Олег заложил нижнюю губу за верхнюю, размышляя. Конечно, что-то зрело. Верховный Суд полетел. Только медленно слишком, за месяц — больше ничего, и опять не верилось. Слишком медленна история для нашей жизни, для нашего сердца.

— Ну, дай Бог, — сказал он, больше для неё. — И что ж вы тогда? Уедете?

— Не знааю, — почти без голоса выговорила Мита, расставив пальцы с крупными ногтями по надоевшим истрёпанным карточкам.

— Вы ведь — из-под Сальска?

— Да.

— Ну, разве там лучше?

— Сво-бо-да, — прошептала она.

А верней-то всего — в своём краю надеялась она ещё замуж выйти?

Отправился Олег искать Веру Корнильевну. Не сразу ему это удалось: то она была в рентгенкабинете, то у хирургов. Наконец он увидел, как она шла со Львом Леонидовичем по коридору — и стал их нагонять.

— Вера Корнильевна! Нельзя вас на одну минуточку? Приятно было обращаться к ней, говорить что-нибудь специально для неё, и он замечал, что голос его к ней был не тот, что ко всем.
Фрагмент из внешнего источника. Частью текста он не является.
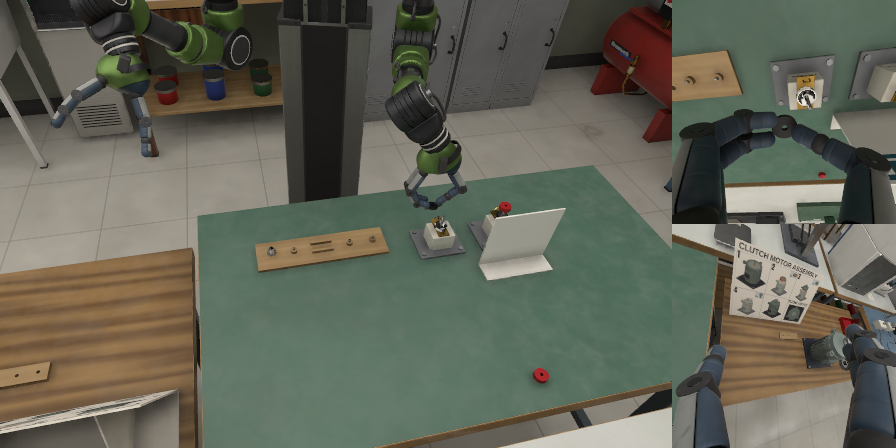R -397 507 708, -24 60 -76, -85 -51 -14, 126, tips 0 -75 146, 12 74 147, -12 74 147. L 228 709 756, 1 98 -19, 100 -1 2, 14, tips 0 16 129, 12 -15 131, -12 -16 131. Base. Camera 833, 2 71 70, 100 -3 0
Она обернулась. Инерция занятости так ясно выражалась в наклоне её корпуса, в положении рук, в озабоченности лица. Но тут же с неизменным ко всем вниманием она и задержалась.

— Да?…

И не добавила «Костоглотов». Только в третьем лице, врачам и сёстрам, она теперь называла его так. А прямо — никак.

— Вера Корнильевна, у меня к вам просьба большая… Вы не можете Мите сказать, что я точно завтра выписываюсь?

— А зачем?

— Очень нужно. Видите, мне завтра же вечером надо уехать, а для этого…
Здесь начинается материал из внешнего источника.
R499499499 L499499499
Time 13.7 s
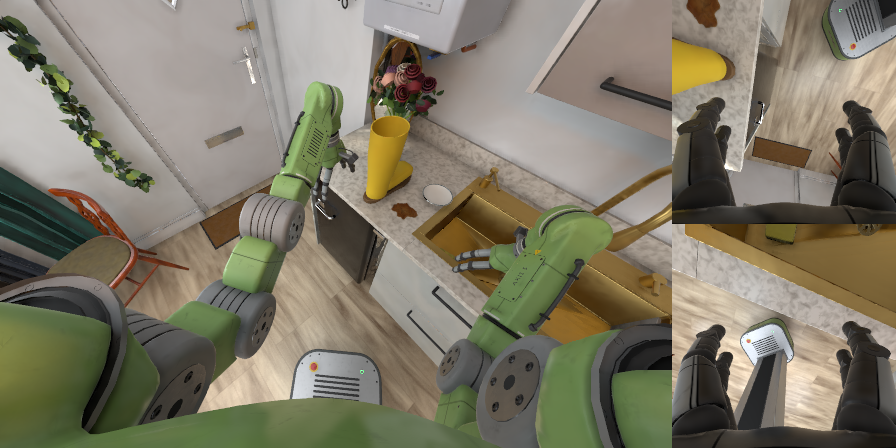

— Лева, ладно, ты иди! Я сейчас тоже приду. И Лев Леонидович пошёл, покачиваясь и сутулясь, с руками, упёртыми в передние карманы халата, и со спиной, распирающей завязки. А Вера Корнильевна сказала Олегу:

— Зайдёмте ко мне.

И пошла перед ним. Лёгкая. Легко-сочленённая.

Она завела его в аппаратную, где когда-то он так долго препирался с Донцовой. И за тот же плохо строганный стол села, и ему показала туда же. Но он остался стоять.

А больше — никого не было в комнате. Проходило солнце сюда наклонным золотым столбом с пляшущими пылинками, и ещё отражалось от никелированных частей аппаратов. Было ярко, хоть жмурься, и весело.

— А если я вас завтра не успею выписать? Вы знаете, ведь надо писать эпикриз.

Он не мог понять: она совершенно служебно говорила или немножко с плутоватостью.

— Ипи-что?

— Эпикриз — это вывод изо всего лечения. Пока не готов эпикриз — выписывать нельзя.

Сколько громоздилось дел на этих маленьких плечах! — везде её ждали и звали, а тут ещё он оторвал, а тут ещё писать эпикриз.